My graph is, well, busy. What now?

Sorry if this is vague! I think I'm asking for brainstorming ideas...
This graph is a mySQL schema: tables, queries, attributes and the connections between them. When it loads in the browser it looks unintelligible. What now? Is it simply too much data? I can filter it, but are there other tips and tricks I can use?

I am very new to this, so hopefully my answer is OK, or someone more knowledgeable will come along and give you a better answer! It looks to me like you have attributes such as first_name as nodes, when they should in fact be adjectives to the nodes, or adverbs to the relationships. This would thin out your image significantly. My take on moving from an SQL RDBMS to a graph database is that the tables become nodes, and the fields become adjectives/adverbs. There is a good series of introductory videos over on YouTube which I found useful:

While Paul is still getting used to the terminology we use with property graphs and Neo4j, his advice is good, and the video series (they link to the next in the series at the end) is a great place to become familiar with graph db use cases, terminology, and function.

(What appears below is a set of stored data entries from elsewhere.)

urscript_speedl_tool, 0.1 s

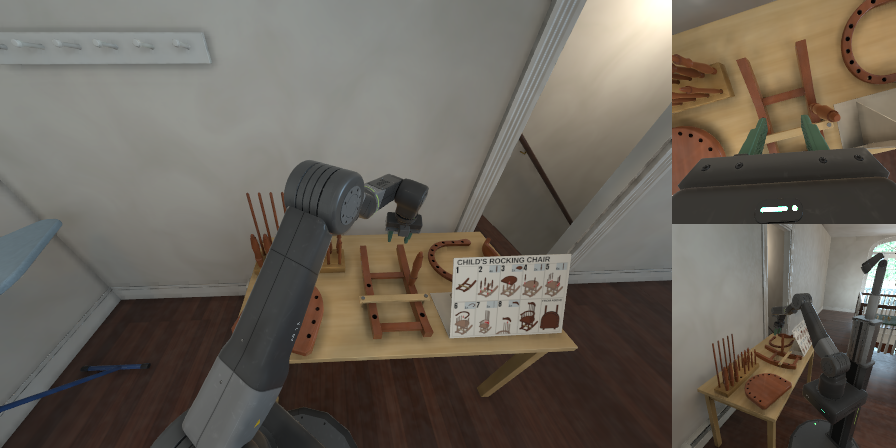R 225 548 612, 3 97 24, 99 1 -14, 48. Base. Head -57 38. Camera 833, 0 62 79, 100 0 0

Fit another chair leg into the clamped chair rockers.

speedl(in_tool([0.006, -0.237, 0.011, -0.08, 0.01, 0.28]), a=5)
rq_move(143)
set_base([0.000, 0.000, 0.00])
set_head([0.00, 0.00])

At the very general level, when translating from SQL to Cypher, you would translate this way:

A SQL table name would become a node label.
A row in a table would become a node (labeled appropriately as in the previous line)
A column in the table would become a property of the corresponding node for that label.

In place of a join table (or a column in a table with an FK relationship to an entry in another table) you would instead create a relationship between each pair of related nodes.
Any column on a join table aside from the FKs that correspond to some characteristic of the relationship would become a property of the relationship between the two nodes.

So for your graph, you wouldn't want :Table nodes or :Attribute nodes, but nodes like :Film, :Store, :Customer, :Address, :Actor, etc. And each of the nodes of those labels would have corresponding properties (instead of the :Attribute nodes you currently have).

I can see one of your nodes in the picture is film_actor. Instead of changing that to a :FilmActor node, we could recognize that this is a join table, which should instead be represented by relationships between :Film nodes and :Actor nodes. You would want to first make sure your nodes are in place, then process your data to match to those existing nodes and create relationships between them.

As far as the :Schema and :Query nodes, I'm not quite sure what these are supposed to be. If these are actual queries, and actual schema for your previous db, then they should not be modeled as nodes in your graph. We'd need more detail to see what indexes or constraints would be the equivalent for your schema, and you'd be creating actual Cypher queries in place of those query nodes.

You may want to check out our Movies Graph tutorial as a good example of how similar property graph data could be modeled.

In the Neo4j Browser, execute the following:
:play movies

This will bring up the tutorial that you can use to create and play with the movies graph, that should help.

1 Like

Great feedback, I appreciate the depth of your analysis! I am modeling the schema rather than the data so I think I'm ok with nodes and relationships. My quandary is how to make it manageable and useful to my users. Anyone looking at it is overwhelmed by the
volume of information and this is a small schema.

Bill Nicholson

Assistant Professor Educator, IT Program

University of Cincinnati, Clermont College

281 West Woods

nicholdw@ucmail.uc.edu

(513) 558-5342 (please email for faster response)

If you need an overview of a graph's schema, rather than creating a separate graph to represent the schema manually, you may want to take advantage of some existing procedures that can infer it and reveal a graph-level view of it from the data itself.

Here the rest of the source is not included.